If we want to remove the trojan, we will have to clone the construct into a vector with no HindIII site. One way to do this is to clone it into pBluescript in such a way that the HindIII restriction site of the MCS is removed.
Looking at Figure 5 we can see that if we cut pBluescript with XhoI and PstI, the HindIII site is removed. If we make RS1 -> XhoI (which is easily available) we can cut the construct with these same enzymes and directionally clone it into pBluescript.
Most likely we wont use RS3, but we can assign it a restriction site just in case. For example NcoI could be used instead of NotI to do the directional cloning into pEG202.
Final selection
Taking in count everything we mentioned above, this is the final selection restriction enzymes we are going to use. Refer to Figure 1 to check localization of each restriction site.

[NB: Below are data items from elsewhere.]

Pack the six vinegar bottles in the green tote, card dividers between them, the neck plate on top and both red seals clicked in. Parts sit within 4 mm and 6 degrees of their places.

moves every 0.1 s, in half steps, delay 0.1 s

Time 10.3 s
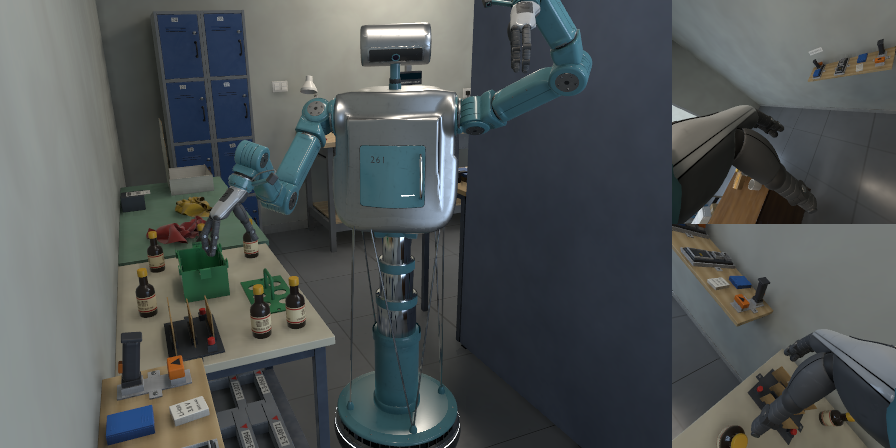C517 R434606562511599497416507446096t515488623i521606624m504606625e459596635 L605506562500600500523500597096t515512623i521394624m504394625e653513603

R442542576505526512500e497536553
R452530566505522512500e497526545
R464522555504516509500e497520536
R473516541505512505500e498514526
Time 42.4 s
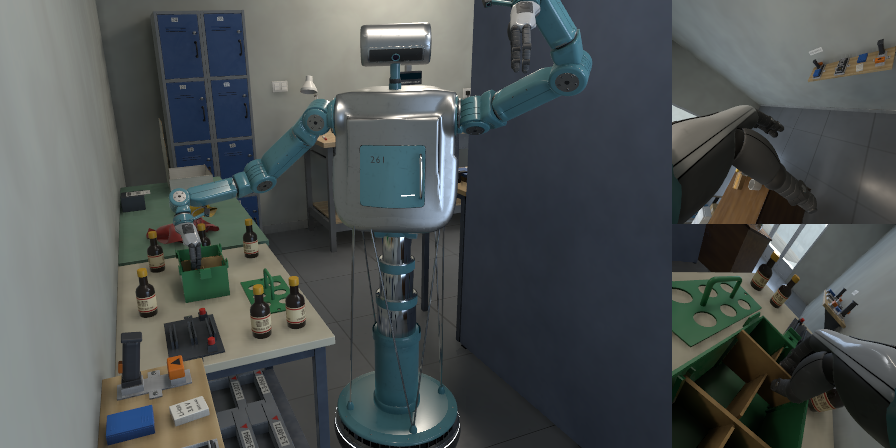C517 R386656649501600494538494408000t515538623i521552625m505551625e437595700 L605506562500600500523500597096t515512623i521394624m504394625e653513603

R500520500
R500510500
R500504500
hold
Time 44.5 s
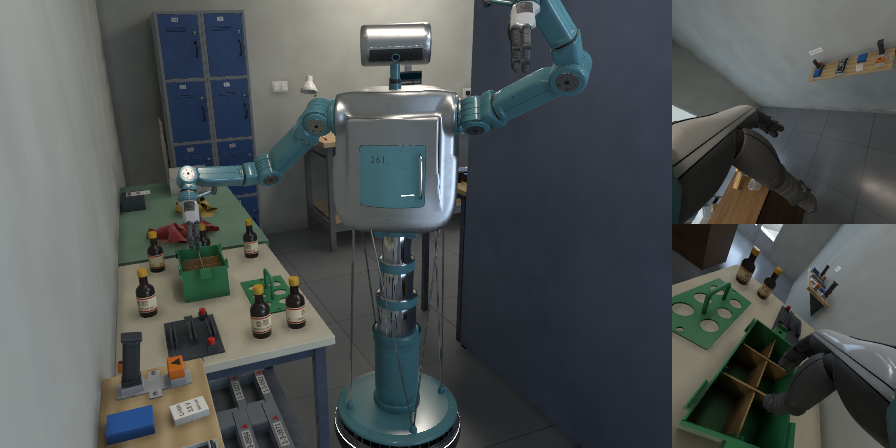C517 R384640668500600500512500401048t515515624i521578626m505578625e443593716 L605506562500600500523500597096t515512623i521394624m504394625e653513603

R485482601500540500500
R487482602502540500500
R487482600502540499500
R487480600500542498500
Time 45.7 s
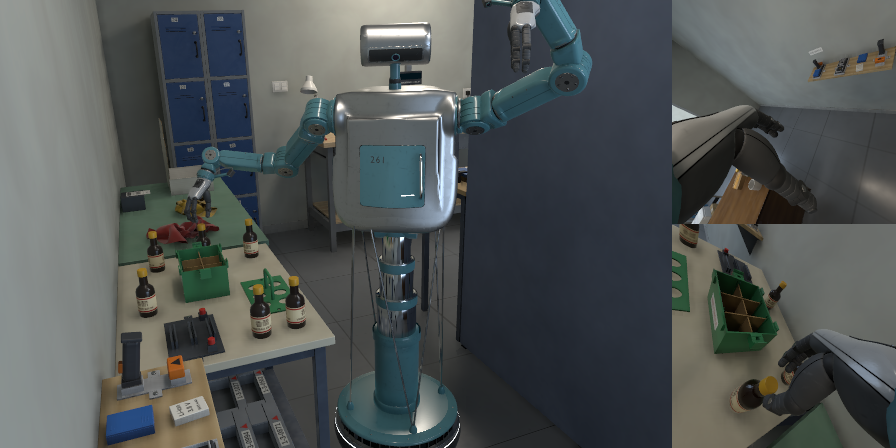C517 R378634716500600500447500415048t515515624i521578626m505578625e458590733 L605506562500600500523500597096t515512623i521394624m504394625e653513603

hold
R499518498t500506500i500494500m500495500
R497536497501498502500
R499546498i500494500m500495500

RS# | R. Enzyme | R. Site Sequence |
---|---|---|
RS1 | XhoI | C/TCGAG |
RS2 | HindIII | A/AGCTT |
RS3 | NcoI | C/CATGG |
RS4 | BamHI | G/GATCC |
Additional notes
When we order the construct we will probably have to specify in which vector we want it shipped. RS3 (and perhaps RS1) could be changed depending on this vector. For example we could order the gene in pBluescript, in which case it might be convenient to make RS3 -> SacI. For other plasmids other RS might be needed, but if possible it would be convenient to retain RS1 -> XhoI that allows us to clone the gene into pBluescript as described above.